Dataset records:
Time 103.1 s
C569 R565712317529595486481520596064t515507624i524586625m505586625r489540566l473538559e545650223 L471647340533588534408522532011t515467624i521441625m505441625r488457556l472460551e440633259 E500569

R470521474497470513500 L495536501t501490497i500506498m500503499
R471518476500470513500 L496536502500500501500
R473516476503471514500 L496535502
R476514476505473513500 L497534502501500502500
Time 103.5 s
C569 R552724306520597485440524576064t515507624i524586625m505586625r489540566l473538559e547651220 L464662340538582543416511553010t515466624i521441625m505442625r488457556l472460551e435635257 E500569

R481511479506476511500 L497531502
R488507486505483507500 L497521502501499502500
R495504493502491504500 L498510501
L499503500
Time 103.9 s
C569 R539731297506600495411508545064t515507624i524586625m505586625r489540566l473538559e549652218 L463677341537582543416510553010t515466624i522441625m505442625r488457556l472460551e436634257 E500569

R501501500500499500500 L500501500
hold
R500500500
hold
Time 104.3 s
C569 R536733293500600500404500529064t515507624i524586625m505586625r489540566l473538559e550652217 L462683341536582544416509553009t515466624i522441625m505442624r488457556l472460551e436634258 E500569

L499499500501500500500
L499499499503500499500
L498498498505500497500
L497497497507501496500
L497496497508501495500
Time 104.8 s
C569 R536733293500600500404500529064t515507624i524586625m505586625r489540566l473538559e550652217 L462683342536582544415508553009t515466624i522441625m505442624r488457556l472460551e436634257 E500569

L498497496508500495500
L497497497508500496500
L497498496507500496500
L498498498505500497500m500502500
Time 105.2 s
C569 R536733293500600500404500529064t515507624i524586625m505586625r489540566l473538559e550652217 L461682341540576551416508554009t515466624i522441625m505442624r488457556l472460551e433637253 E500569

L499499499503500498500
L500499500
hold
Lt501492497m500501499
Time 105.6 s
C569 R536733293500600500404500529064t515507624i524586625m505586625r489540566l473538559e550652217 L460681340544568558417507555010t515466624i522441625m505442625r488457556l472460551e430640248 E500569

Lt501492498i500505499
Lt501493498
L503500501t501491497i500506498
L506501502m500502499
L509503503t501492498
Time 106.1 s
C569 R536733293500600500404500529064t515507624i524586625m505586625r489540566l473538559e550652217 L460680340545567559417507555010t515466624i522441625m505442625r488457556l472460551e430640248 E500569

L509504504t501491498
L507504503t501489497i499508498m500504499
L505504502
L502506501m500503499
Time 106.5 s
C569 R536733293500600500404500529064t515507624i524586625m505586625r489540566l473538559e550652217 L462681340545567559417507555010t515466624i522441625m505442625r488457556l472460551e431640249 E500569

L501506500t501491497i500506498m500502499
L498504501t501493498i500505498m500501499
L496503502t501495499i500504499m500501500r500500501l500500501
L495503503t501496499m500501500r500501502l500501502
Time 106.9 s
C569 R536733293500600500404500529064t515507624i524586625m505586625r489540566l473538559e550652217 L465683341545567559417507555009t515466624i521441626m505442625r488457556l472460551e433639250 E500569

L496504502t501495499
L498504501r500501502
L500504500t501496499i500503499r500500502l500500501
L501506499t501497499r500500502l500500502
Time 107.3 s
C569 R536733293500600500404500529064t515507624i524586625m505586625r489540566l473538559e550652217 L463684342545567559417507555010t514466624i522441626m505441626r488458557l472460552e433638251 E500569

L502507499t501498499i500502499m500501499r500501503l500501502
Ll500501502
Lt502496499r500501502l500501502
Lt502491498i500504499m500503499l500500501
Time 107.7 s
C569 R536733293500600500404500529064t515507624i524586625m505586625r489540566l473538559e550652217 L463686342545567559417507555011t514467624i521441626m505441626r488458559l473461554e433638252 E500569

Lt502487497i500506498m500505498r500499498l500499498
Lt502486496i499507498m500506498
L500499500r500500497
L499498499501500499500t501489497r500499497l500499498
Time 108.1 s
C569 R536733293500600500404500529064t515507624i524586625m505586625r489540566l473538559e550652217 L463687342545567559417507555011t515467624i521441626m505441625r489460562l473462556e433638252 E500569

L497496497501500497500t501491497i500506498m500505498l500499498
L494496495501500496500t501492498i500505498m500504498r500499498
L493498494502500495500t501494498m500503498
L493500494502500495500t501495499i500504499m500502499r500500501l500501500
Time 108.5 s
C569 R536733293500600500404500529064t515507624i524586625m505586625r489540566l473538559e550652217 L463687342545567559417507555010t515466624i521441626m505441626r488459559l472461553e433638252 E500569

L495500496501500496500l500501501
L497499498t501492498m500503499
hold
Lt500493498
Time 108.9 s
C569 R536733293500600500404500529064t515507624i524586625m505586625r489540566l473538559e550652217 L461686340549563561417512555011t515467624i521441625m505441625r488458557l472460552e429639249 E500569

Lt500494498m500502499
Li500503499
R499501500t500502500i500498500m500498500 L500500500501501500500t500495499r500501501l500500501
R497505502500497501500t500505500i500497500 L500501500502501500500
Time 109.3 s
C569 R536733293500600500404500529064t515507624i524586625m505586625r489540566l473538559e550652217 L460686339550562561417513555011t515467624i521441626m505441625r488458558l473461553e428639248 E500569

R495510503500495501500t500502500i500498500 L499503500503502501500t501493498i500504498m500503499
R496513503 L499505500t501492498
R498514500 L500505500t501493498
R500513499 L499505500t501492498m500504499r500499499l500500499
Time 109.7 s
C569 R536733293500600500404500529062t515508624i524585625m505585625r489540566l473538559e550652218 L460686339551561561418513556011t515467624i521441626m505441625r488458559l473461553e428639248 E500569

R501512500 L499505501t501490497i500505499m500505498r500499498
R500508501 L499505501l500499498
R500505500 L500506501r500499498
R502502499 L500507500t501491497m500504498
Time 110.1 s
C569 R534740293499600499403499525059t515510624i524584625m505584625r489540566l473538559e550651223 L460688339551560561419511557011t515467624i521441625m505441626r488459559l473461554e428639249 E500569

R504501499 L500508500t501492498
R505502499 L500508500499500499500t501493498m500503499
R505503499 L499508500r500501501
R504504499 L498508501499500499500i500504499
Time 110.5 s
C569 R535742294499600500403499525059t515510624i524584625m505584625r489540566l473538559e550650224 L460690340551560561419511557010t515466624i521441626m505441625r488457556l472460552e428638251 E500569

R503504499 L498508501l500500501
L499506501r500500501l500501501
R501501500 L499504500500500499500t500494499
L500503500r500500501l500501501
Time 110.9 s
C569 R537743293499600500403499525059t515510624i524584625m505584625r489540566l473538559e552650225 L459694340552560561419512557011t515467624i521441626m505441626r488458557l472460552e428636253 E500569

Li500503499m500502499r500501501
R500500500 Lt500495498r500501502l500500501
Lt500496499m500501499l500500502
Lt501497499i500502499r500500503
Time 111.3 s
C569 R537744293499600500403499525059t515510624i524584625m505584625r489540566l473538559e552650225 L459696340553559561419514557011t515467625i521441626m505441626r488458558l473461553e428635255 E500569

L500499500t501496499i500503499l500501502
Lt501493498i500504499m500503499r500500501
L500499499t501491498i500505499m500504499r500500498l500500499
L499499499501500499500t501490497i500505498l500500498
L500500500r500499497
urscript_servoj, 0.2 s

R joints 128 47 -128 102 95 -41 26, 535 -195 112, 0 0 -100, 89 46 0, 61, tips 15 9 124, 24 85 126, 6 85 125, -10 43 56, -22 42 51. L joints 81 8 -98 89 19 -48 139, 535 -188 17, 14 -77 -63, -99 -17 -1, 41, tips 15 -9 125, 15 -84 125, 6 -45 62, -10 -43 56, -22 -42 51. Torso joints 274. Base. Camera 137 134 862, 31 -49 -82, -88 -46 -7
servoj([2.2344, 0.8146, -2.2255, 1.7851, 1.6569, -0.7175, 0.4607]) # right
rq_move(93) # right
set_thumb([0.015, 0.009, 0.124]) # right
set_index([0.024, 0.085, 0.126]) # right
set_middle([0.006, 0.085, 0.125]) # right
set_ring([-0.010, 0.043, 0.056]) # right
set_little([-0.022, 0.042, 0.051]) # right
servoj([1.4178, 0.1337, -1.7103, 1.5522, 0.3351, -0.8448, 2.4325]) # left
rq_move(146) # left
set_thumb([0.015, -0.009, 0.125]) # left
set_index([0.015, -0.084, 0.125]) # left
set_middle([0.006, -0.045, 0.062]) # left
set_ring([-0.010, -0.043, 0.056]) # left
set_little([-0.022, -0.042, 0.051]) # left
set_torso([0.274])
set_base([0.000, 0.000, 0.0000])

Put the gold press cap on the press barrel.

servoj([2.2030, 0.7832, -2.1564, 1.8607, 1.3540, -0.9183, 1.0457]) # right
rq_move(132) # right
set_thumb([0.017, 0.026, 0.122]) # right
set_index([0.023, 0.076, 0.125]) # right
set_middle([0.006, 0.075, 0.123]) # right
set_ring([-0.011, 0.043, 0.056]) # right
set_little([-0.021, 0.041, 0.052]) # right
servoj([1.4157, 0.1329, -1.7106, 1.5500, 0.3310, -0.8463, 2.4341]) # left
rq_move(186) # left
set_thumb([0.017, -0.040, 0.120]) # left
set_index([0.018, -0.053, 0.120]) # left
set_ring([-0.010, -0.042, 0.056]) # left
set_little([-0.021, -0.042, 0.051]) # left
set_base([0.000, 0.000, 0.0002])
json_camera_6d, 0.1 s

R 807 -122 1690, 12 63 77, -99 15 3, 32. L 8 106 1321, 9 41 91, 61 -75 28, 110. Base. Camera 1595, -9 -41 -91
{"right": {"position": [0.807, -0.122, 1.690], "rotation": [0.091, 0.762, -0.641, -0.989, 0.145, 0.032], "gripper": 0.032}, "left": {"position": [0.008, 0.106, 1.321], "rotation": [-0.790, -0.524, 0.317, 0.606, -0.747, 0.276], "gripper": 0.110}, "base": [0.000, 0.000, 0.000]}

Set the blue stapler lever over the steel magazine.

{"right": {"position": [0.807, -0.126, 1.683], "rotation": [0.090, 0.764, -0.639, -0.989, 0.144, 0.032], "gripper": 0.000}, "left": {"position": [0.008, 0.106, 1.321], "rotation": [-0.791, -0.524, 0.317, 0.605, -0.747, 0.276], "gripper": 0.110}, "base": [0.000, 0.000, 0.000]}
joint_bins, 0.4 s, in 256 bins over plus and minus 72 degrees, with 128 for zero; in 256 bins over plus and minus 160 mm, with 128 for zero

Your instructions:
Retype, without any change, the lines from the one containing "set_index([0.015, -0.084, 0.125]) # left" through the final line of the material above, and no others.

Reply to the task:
set_index([0.015, -0.084, 0.125]) # left
set_middle([0.006, -0.045, 0.062]) # left
set_ring([-0.010, -0.043, 0.056]) # left
set_little([-0.022, -0.042, 0.051]) # left
set_torso([0.274])
set_base([0.000, 0.000, 0.0000])

Put the gold press cap on the press barrel.

servoj([2.2030, 0.7832, -2.1564, 1.8607, 1.3540, -0.9183, 1.0457]) # right
rq_move(132) # right
set_thumb([0.017, 0.026, 0.122]) # right
set_index([0.023, 0.076, 0.125]) # right
set_middle([0.006, 0.075, 0.123]) # right
set_ring([-0.011, 0.043, 0.056]) # right
set_little([-0.021, 0.041, 0.052]) # right
servoj([1.4157, 0.1329, -1.7106, 1.5500, 0.3310, -0.8463, 2.4341]) # left
rq_move(186) # left
set_thumb([0.017, -0.040, 0.120]) # left
set_index([0.018, -0.053, 0.120]) # left
set_ring([-0.010, -0.042, 0.056]) # left
set_little([-0.021, -0.042, 0.051]) # left
set_base([0.000, 0.000, 0.0002])
json_camera_6d, 0.1 s

R 807 -122 1690, 12 63 77, -99 15 3, 32. L 8 106 1321, 9 41 91, 61 -75 28, 110. Base. Camera 1595, -9 -41 -91
{"right": {"position": [0.807, -0.122, 1.690], "rotation": [0.091, 0.762, -0.641, -0.989, 0.145, 0.032], "gripper": 0.032}, "left": {"position": [0.008, 0.106, 1.321], "rotation": [-0.790, -0.524, 0.317, 0.606, -0.747, 0.276], "gripper": 0.110}, "base": [0.000, 0.000, 0.000]}

Set the blue stapler lever over the steel magazine.

{"right": {"position": [0.807, -0.126, 1.683], "rotation": [0.090, 0.764, -0.639, -0.989, 0.144, 0.032], "gripper": 0.000}, "left": {"position": [0.008, 0.106, 1.321], "rotation": [-0.791, -0.524, 0.317, 0.605, -0.747, 0.276], "gripper": 0.110}, "base": [0.000, 0.000, 0.000]}
joint_bins, 0.4 s, in 256 bins over plus and minus 72 degrees, with 128 for zero; in 256 bins over plus and minus 160 mm, with 128 for zero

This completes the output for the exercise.